Overall, the tool wasn't aligned with Jellyfish's data-driven approach to security, creating inefficiencies and hindering accurate risk assessment.
Other tooling we’ve used has a lot of noise in the dashboard and reporting, and it’s hard to figure out how we’re trending.
- James Kirk, Head of Security and Privacy at Jellyfish
The Jellyfish team sought an SCA tool that would lead to better risk prioritization and resource allocation while integrating seamlessly into their workflows and avoiding operational complexities. In looking for a new tool, they had four main requirements:
- Risk prioritization: Functional-level reachability and EPSS with coverage for Python and Typescript/JavaScript
- Implementation experience: Easy to integrate anywhere, including locally and in CI, with support for CircleCI
- Governance and policy: Ability to warn or break based on specific parameters such as an EPSS probability or age of dependency
- SBOM support: Capable of generating SBOMs in standard formats (e.g. CycloneDX) and producing a VEX companion document
The team chose Endor Labs because all their requirements were satisfied and the team was a pleasure to work with.
Endor Labs is, in a good way, simplistic. The data I care about is quickly available to me.
- James Kirk, Headof Security and Privacy at Jellyfish
We have been pleasantly surprised about the lack of friction when trying new features outside, like container scanning, that are outside the traditional SCA scope. It took us just five minutes to set up a CircleCI job and give it a container from our registry, and we were immediately seeing results.
- Josiah Bruner, Sr Security Engineer at Jellyfish
Today, Jellyfish can focus on evolving their product and platform. With Endor Labs, they:
- Accurately Identify, Prioritize, and Remediate Risks
With an accurate SBOM and function-level reachability analysis, Jellyfish confidently prioritizes remediations, eliminating time wasted researching findings or fixing unreachable vulnerabilities. - Improve Confidence in Risk Models
With an accurate risk assessment, Jellyfish can create more reliable risk models.

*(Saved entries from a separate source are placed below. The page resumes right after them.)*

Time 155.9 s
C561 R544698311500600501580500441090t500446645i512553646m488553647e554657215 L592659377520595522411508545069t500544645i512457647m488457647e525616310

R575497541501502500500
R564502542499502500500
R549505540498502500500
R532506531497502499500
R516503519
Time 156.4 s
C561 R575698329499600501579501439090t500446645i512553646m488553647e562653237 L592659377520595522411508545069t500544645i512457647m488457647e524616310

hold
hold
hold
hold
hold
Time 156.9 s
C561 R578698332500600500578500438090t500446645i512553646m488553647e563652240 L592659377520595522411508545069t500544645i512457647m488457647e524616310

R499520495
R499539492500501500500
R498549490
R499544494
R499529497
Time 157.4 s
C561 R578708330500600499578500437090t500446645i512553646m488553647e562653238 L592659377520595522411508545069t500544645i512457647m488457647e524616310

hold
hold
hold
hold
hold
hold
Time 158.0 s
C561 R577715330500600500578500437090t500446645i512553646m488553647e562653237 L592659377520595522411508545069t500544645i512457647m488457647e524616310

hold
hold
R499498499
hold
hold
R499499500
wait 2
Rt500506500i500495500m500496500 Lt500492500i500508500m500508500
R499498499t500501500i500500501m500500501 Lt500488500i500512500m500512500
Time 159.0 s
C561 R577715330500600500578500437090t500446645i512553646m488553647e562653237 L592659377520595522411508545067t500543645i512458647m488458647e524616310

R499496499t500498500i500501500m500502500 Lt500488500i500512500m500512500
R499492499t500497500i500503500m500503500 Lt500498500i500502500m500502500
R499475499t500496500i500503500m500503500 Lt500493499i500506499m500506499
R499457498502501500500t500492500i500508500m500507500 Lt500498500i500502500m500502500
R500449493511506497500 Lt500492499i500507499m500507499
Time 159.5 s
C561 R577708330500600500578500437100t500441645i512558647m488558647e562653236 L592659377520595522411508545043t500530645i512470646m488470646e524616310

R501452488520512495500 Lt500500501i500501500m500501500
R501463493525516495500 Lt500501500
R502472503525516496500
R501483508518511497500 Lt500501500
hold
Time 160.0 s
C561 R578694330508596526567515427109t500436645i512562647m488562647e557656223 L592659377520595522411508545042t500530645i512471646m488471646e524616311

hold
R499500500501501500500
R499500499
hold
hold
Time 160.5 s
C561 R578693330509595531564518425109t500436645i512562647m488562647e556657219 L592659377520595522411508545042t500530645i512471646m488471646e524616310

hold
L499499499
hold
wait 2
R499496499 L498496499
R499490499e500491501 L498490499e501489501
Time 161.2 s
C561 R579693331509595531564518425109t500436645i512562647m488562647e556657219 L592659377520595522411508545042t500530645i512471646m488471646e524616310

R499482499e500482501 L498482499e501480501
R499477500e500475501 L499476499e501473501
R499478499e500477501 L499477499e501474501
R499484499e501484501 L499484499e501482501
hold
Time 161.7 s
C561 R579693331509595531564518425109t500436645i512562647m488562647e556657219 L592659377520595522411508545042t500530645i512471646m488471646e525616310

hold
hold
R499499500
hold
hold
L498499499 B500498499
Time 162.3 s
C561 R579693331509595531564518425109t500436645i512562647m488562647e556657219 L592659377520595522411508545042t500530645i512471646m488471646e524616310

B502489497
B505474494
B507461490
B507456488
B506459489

They can confidently present this data to executives and the board, knowing it reflects a true picture of their security posture. - Streamline Workflows and Prevent Bad OSS Selection
The team uses policies integrated with existing CI/CD pipelines (CircleCI) to warn developers about risky open source dependencies. They automatically prevent dependencies from entering production if they have a significant criticality and EPSS probability. They can flag leading indicators of potential risk, like newly created dependencies, which could introduce a supply chain attack.